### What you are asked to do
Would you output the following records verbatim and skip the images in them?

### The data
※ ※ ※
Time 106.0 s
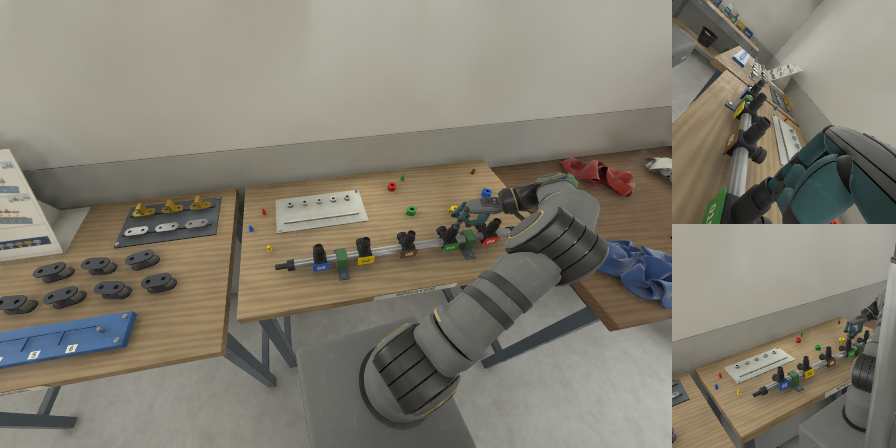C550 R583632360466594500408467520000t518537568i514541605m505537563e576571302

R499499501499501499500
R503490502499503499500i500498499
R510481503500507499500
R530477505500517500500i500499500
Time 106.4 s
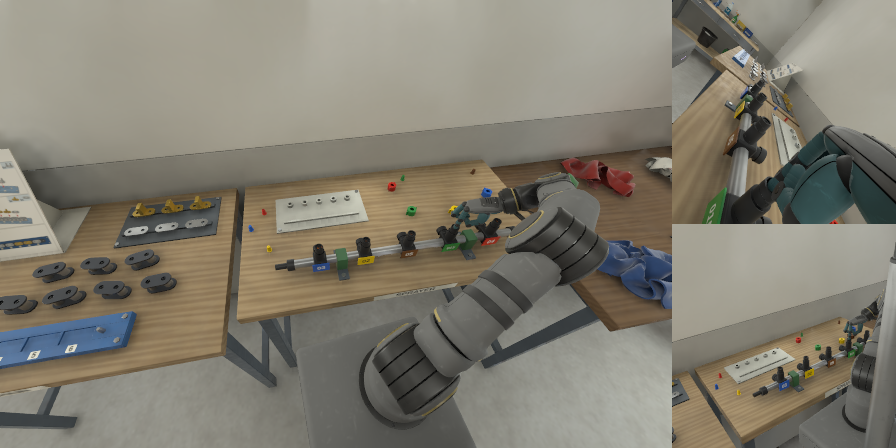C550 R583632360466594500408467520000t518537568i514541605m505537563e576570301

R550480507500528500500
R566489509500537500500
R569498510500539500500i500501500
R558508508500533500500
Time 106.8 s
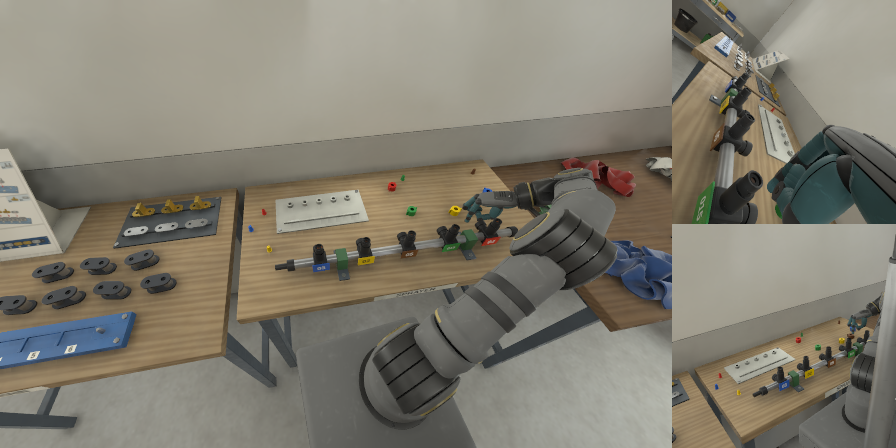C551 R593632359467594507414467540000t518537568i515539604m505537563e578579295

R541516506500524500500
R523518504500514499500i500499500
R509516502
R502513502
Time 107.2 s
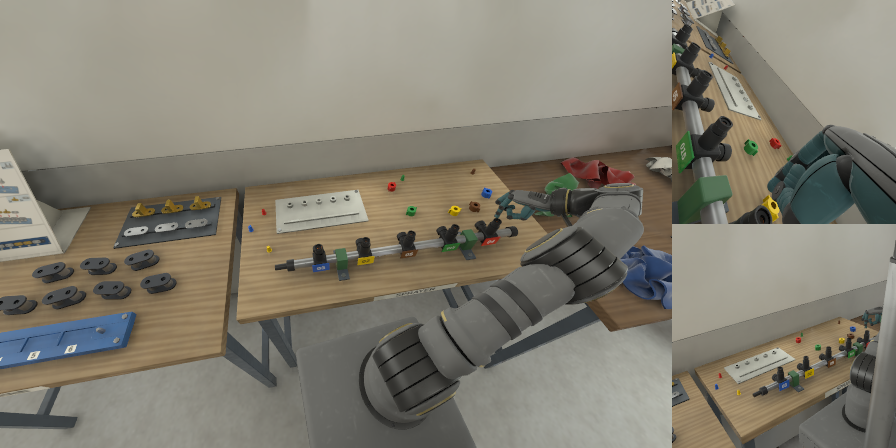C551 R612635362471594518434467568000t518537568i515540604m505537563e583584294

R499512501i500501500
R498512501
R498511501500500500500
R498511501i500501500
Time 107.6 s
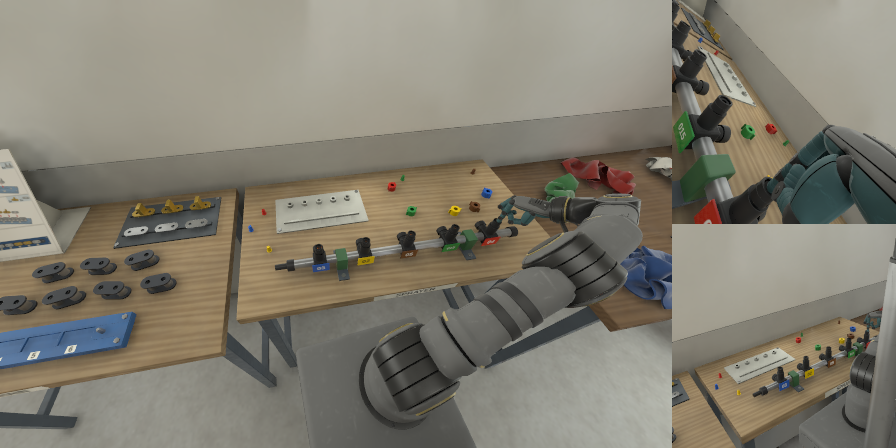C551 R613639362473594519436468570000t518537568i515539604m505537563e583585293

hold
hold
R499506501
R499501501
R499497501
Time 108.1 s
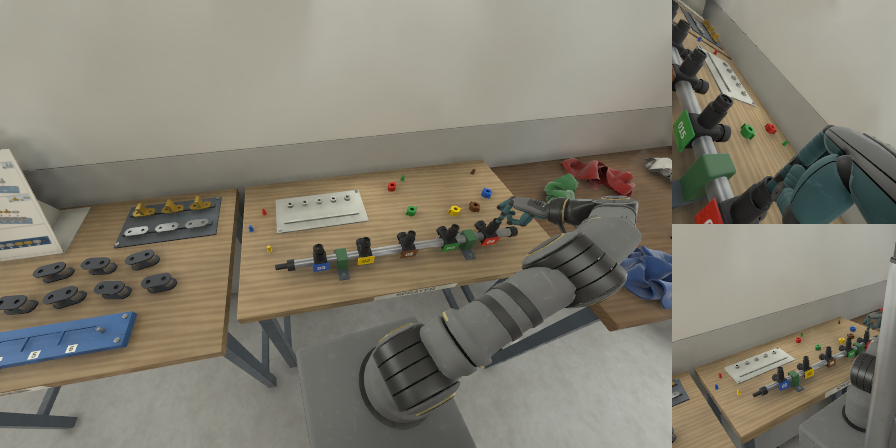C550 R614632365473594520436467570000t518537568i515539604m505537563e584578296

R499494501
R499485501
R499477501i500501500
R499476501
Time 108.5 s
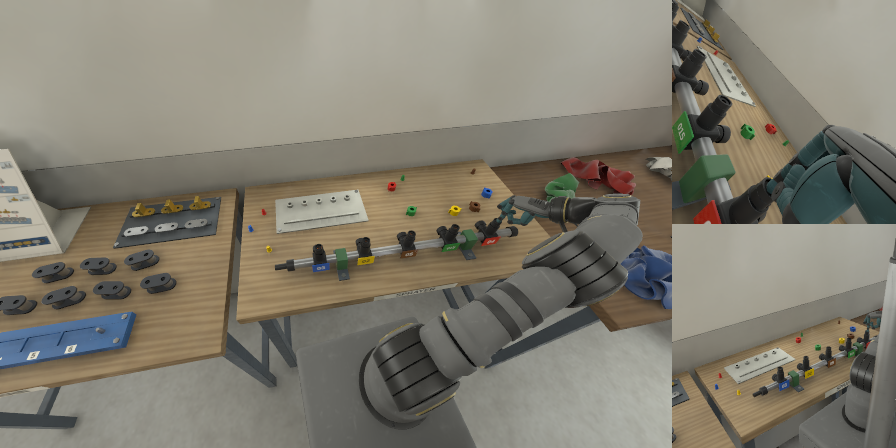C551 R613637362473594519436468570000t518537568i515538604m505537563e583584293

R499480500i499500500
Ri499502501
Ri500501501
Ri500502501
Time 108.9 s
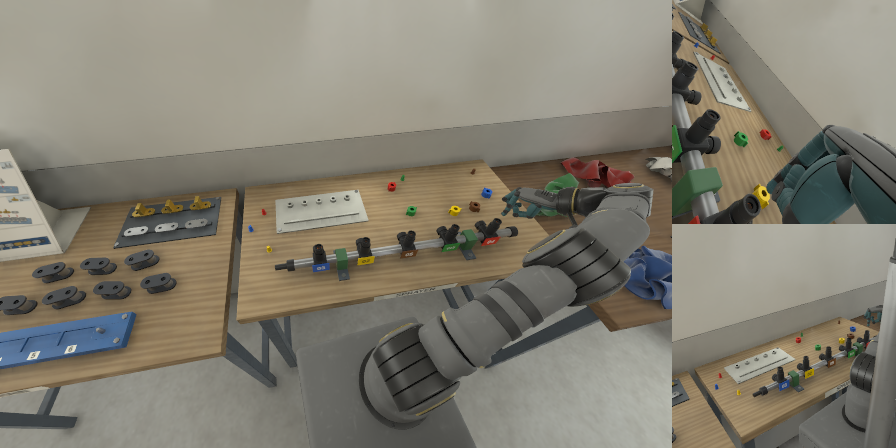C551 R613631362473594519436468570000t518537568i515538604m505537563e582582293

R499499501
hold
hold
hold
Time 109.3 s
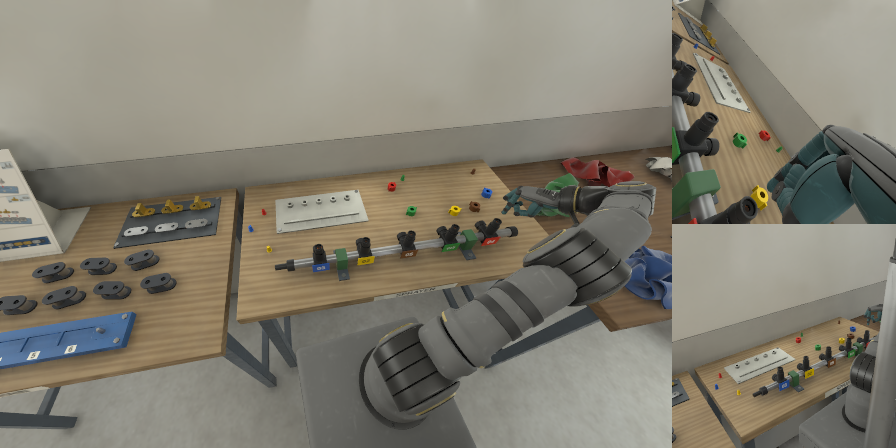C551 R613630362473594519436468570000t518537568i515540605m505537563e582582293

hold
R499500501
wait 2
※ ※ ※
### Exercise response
Time 106.0 s
C550 R583632360466594500408467520000t518537568i514541605m505537563e576571302

R499499501499501499500
R503490502499503499500i500498499
R510481503500507499500
R530477505500517500500i500499500
Time 106.4 s
C550 R583632360466594500408467520000t518537568i514541605m505537563e576570301

R550480507500528500500
R566489509500537500500
R569498510500539500500i500501500
R558508508500533500500
Time 106.8 s
C551 R593632359467594507414467540000t518537568i515539604m505537563e578579295

R541516506500524500500
R523518504500514499500i500499500
R509516502
R502513502
Time 107.2 s
C551 R612635362471594518434467568000t518537568i515540604m505537563e583584294

R499512501i500501500
R498512501
R498511501500500500500
R498511501i500501500
Time 107.6 s
C551 R613639362473594519436468570000t518537568i515539604m505537563e583585293

hold
hold
R499506501
R499501501
R499497501
Time 108.1 s
C550 R614632365473594520436467570000t518537568i515539604m505537563e584578296

R499494501
R499485501
R499477501i500501500
R499476501
Time 108.5 s
C551 R613637362473594519436468570000t518537568i515538604m505537563e583584293

R499480500i499500500
Ri499502501
Ri500501501
Ri500502501
Time 108.9 s
C551 R613631362473594519436468570000t518537568i515538604m505537563e582582293

R499499501
hold
hold
hold
Time 109.3 s
C551 R613630362473594519436468570000t518537568i515540605m505537563e582582293

hold
R499500501
wait 2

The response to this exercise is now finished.